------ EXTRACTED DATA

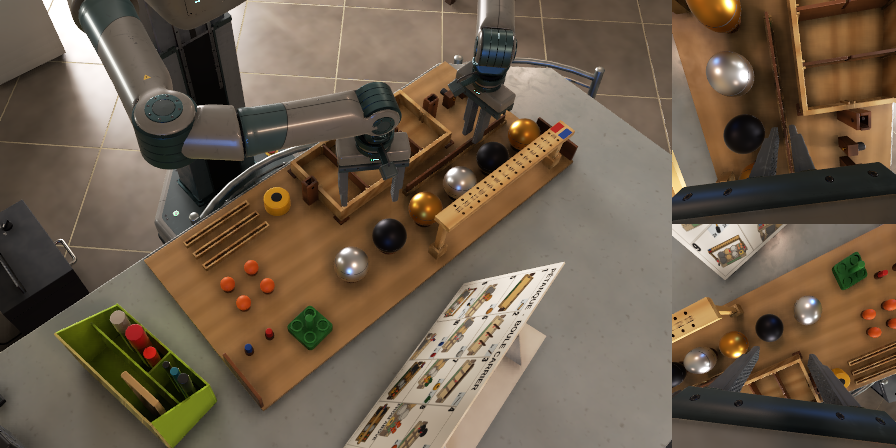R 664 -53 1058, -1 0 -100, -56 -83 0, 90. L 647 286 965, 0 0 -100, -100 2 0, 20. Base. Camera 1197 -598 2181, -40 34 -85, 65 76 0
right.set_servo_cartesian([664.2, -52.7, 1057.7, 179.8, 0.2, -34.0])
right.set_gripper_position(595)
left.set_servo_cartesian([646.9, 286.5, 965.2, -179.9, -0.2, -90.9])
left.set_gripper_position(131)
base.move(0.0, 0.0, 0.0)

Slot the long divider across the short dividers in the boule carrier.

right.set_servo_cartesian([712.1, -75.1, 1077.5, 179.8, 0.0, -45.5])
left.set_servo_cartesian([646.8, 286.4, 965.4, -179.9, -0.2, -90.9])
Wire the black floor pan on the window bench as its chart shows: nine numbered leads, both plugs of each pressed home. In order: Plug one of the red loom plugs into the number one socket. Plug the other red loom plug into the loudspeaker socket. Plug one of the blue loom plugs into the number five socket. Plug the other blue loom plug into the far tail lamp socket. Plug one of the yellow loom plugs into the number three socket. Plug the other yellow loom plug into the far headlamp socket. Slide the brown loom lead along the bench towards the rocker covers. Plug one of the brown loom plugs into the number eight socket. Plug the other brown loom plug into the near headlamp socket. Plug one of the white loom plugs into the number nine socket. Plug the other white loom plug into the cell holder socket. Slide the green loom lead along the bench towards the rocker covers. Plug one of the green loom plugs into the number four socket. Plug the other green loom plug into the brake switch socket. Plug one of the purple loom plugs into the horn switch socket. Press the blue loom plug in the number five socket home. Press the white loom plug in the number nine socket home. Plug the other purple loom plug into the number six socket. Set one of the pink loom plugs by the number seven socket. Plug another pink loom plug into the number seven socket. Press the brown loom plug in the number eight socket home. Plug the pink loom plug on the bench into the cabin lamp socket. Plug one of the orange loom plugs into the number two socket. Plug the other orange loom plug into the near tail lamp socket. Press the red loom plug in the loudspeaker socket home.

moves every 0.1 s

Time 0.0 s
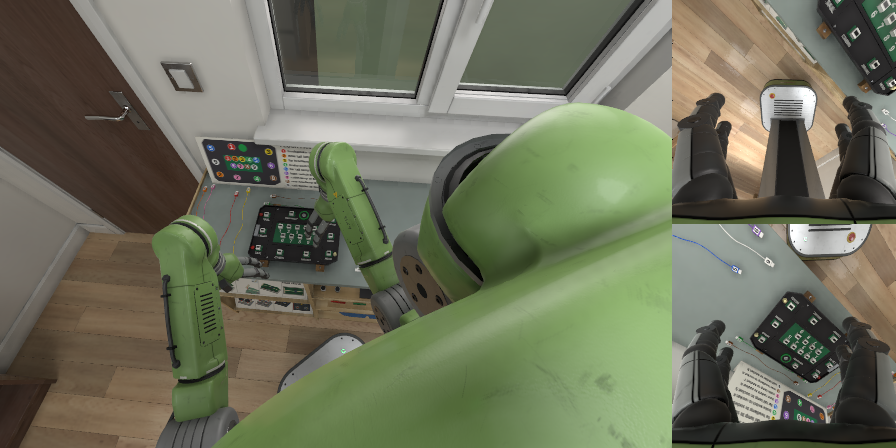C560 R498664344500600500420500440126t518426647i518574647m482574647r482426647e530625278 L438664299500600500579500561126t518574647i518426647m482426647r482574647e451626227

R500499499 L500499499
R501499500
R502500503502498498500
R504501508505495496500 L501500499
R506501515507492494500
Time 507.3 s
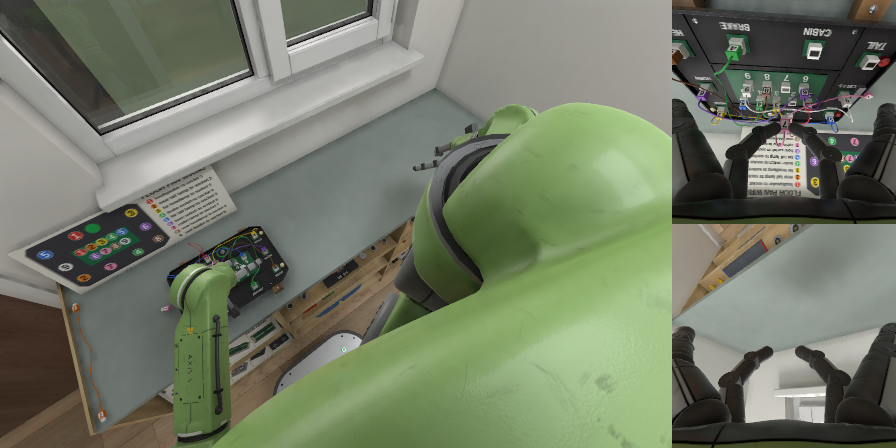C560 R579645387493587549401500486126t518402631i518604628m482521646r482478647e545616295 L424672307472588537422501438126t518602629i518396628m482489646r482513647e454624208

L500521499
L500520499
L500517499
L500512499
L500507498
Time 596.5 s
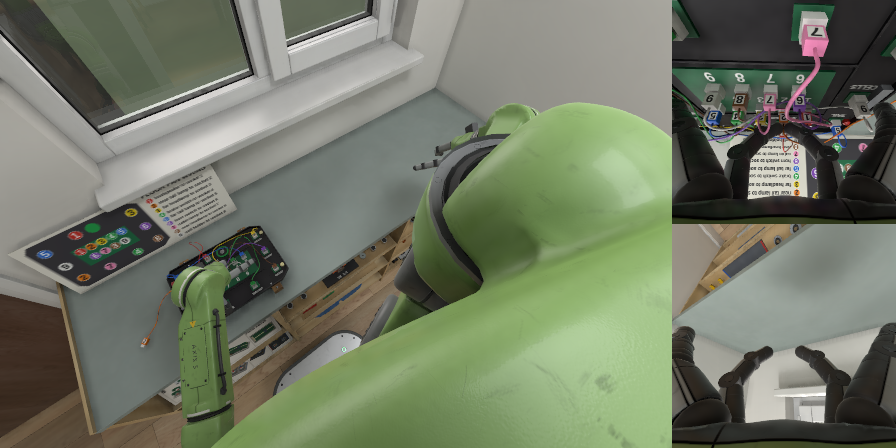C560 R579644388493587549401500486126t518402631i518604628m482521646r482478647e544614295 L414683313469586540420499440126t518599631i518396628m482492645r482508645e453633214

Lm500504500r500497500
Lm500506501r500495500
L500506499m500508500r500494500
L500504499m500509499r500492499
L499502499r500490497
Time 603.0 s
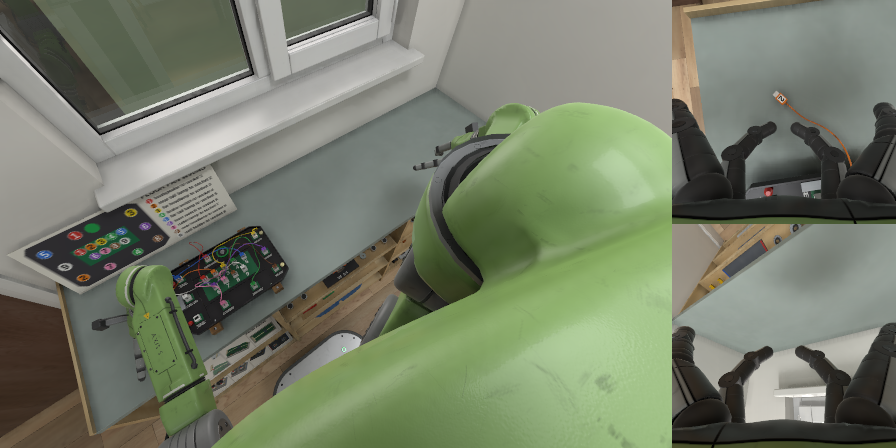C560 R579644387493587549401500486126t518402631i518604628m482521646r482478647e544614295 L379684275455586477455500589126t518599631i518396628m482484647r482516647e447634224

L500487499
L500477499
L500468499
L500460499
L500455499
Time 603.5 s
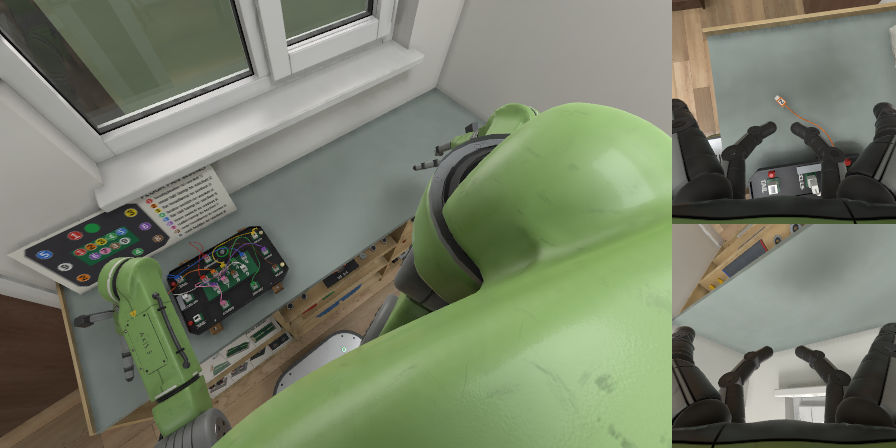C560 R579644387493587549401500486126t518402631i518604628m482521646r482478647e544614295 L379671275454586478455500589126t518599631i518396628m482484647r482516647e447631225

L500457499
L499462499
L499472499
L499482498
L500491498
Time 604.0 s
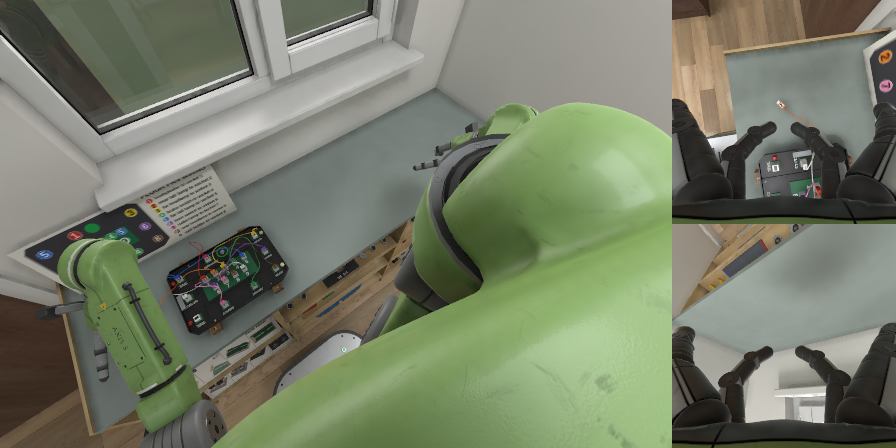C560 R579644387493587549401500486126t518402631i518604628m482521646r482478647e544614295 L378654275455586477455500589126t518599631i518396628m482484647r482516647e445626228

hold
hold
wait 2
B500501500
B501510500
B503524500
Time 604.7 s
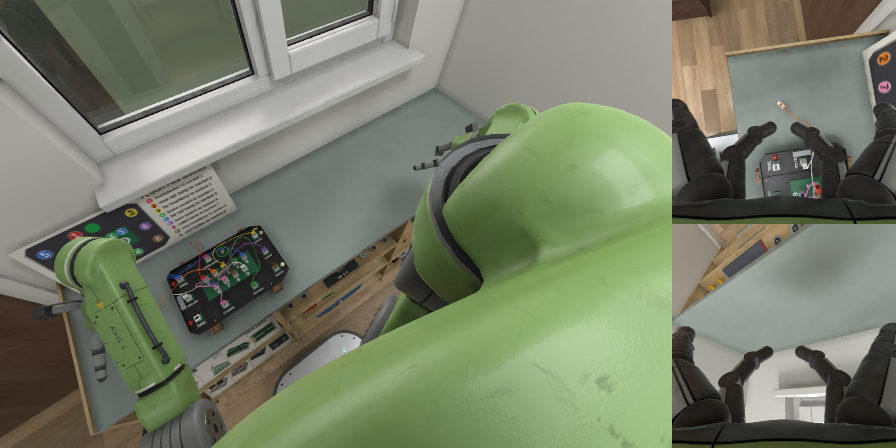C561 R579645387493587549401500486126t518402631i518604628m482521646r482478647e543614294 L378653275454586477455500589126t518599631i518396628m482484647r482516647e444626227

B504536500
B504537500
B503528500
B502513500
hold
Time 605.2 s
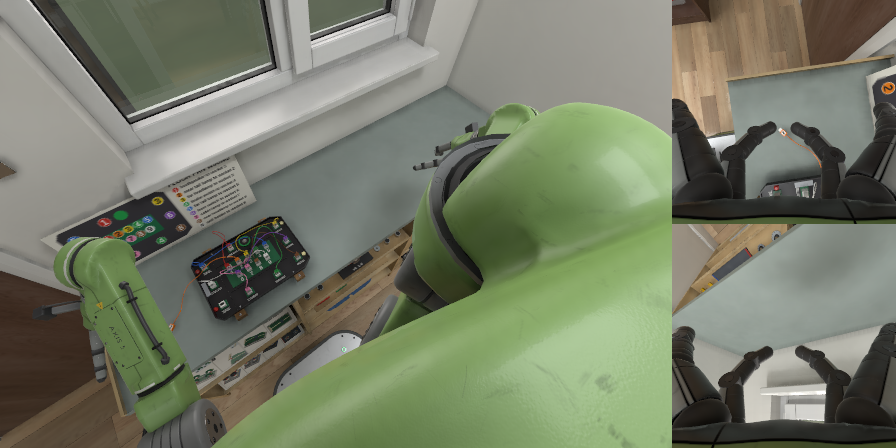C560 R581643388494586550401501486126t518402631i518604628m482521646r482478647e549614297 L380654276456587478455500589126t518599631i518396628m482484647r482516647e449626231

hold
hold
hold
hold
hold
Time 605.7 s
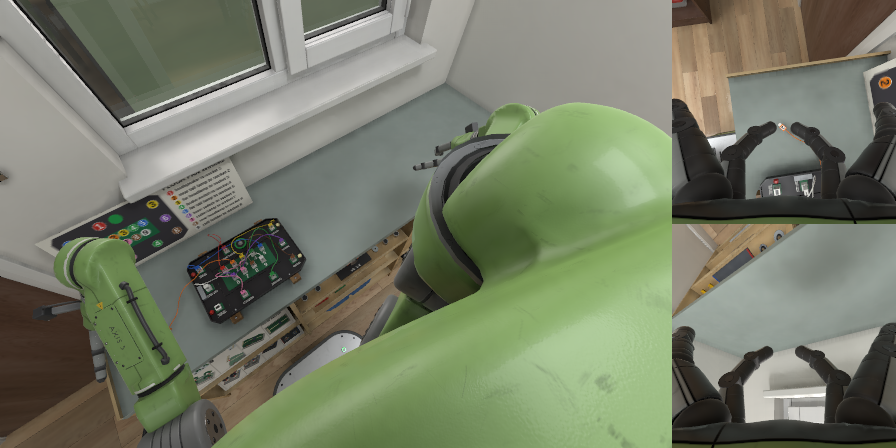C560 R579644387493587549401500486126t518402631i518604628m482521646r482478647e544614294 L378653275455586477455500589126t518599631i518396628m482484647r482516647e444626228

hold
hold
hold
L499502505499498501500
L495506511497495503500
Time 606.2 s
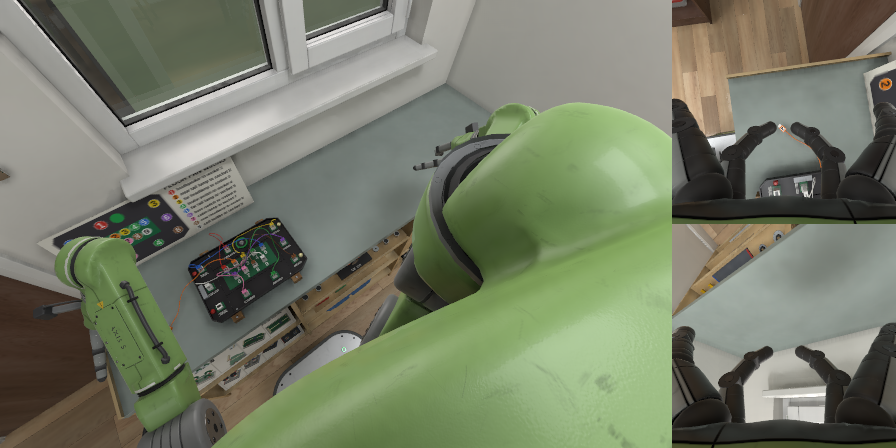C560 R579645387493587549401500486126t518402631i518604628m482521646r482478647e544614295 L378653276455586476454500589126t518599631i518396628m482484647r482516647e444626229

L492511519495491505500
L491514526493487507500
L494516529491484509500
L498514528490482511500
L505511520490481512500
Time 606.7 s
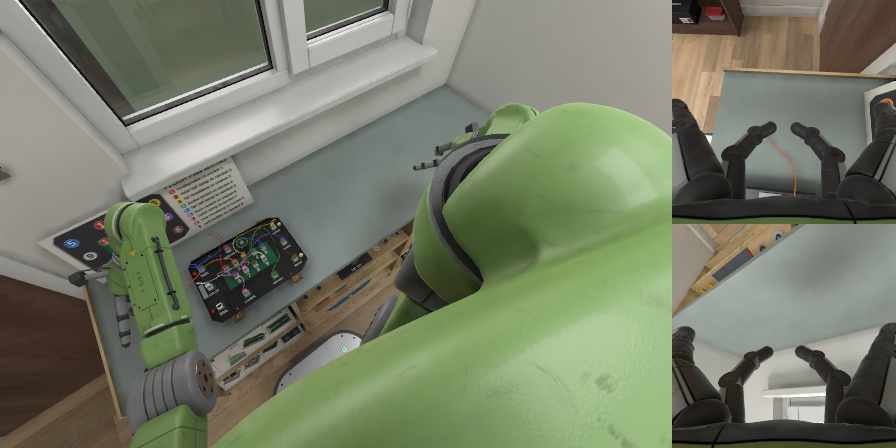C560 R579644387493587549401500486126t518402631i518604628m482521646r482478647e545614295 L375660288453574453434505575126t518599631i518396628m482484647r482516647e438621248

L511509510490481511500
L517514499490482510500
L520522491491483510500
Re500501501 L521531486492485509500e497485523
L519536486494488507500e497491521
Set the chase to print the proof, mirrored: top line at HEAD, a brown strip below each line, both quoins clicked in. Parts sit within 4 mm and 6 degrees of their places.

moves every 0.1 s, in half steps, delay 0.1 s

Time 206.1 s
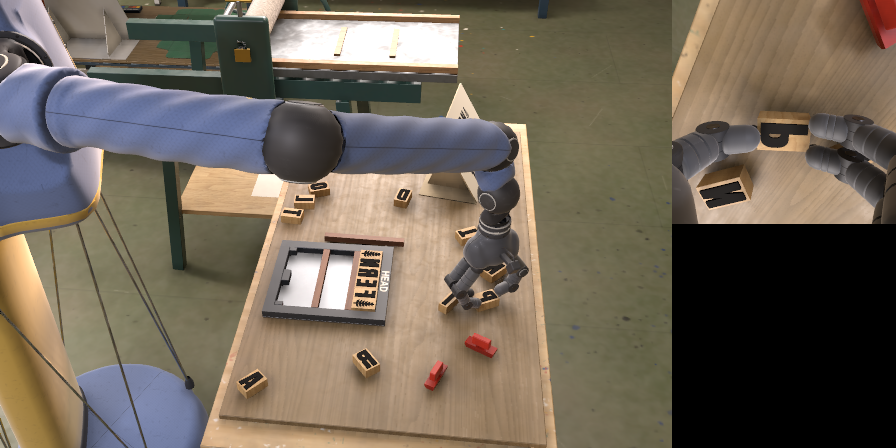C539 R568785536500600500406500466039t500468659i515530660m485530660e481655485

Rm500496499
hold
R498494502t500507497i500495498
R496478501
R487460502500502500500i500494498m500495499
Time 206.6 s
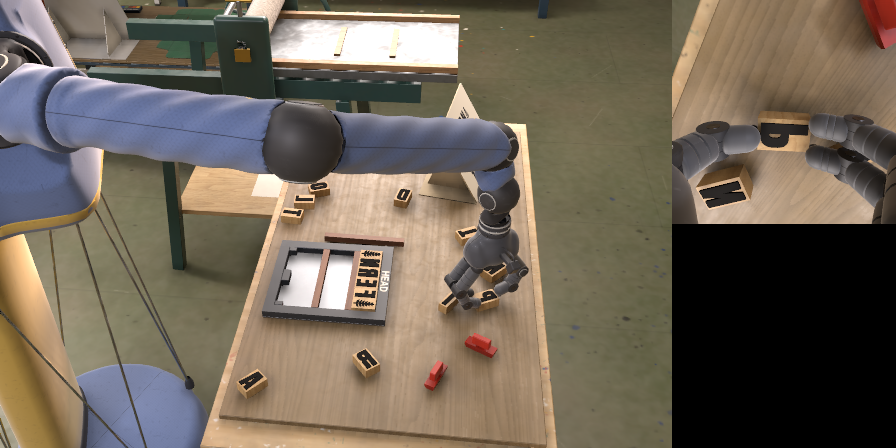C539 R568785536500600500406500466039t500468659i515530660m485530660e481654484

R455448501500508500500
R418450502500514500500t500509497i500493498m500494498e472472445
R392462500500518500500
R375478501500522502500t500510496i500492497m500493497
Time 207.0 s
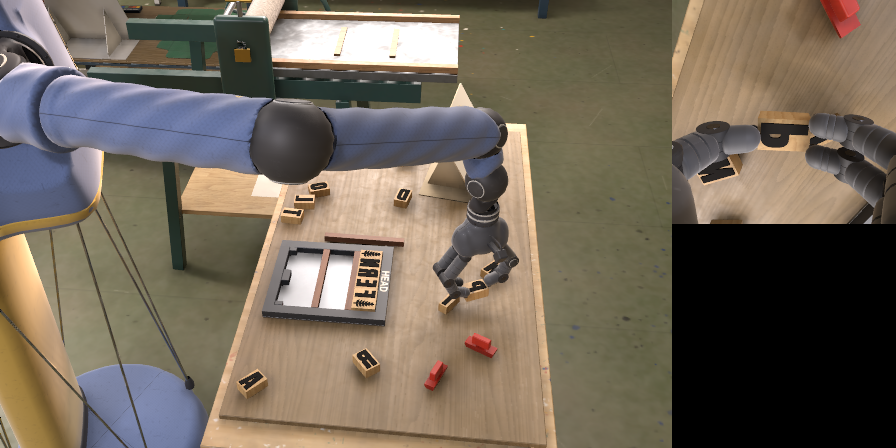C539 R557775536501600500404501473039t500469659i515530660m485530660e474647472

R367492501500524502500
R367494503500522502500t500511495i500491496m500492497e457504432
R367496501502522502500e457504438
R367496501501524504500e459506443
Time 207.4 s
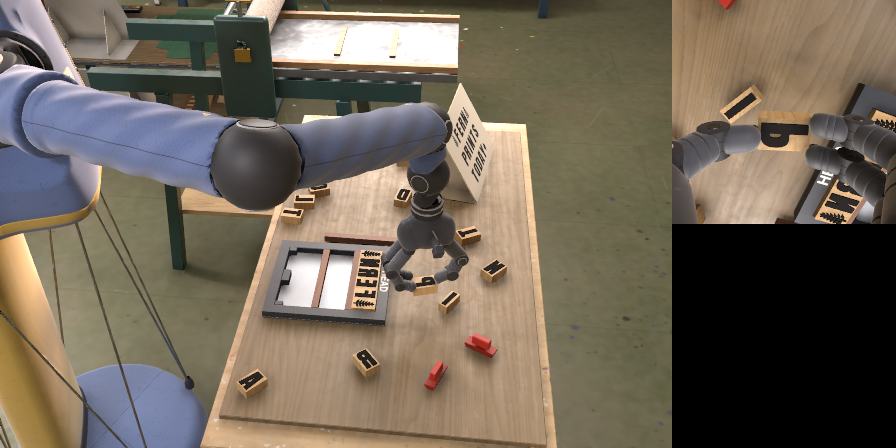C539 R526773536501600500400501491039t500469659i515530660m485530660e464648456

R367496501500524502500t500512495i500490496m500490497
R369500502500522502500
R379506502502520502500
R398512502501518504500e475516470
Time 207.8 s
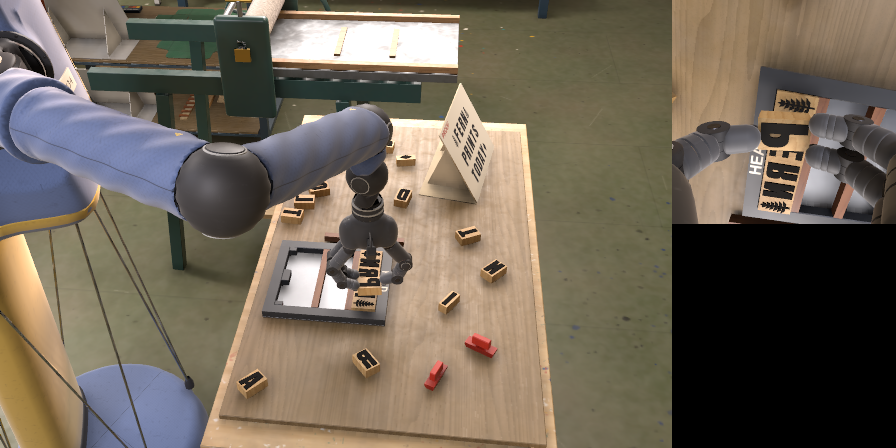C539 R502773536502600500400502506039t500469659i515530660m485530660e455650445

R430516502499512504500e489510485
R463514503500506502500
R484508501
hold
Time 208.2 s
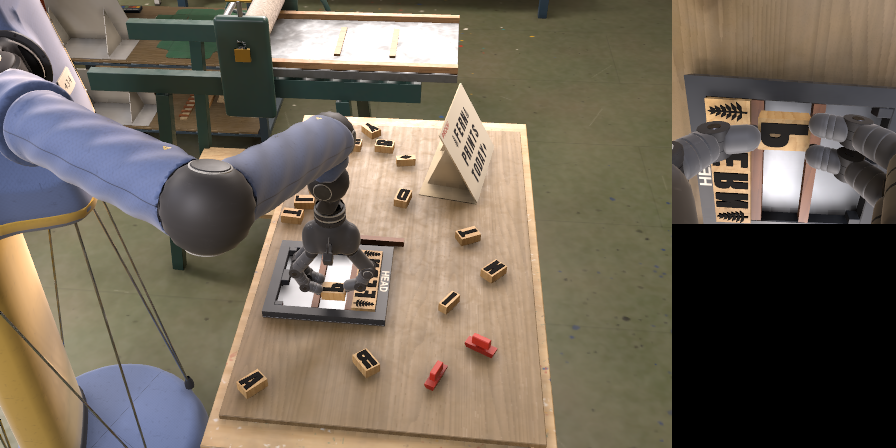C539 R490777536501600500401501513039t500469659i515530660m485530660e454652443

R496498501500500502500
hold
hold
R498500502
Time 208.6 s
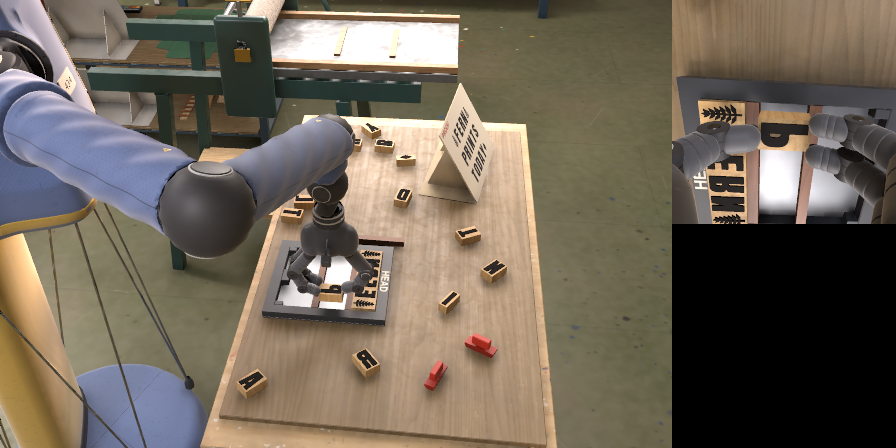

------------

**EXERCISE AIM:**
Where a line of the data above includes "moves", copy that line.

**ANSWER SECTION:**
moves every 0.1 s
moves every 0.1 s, in half steps, delay 0.1 s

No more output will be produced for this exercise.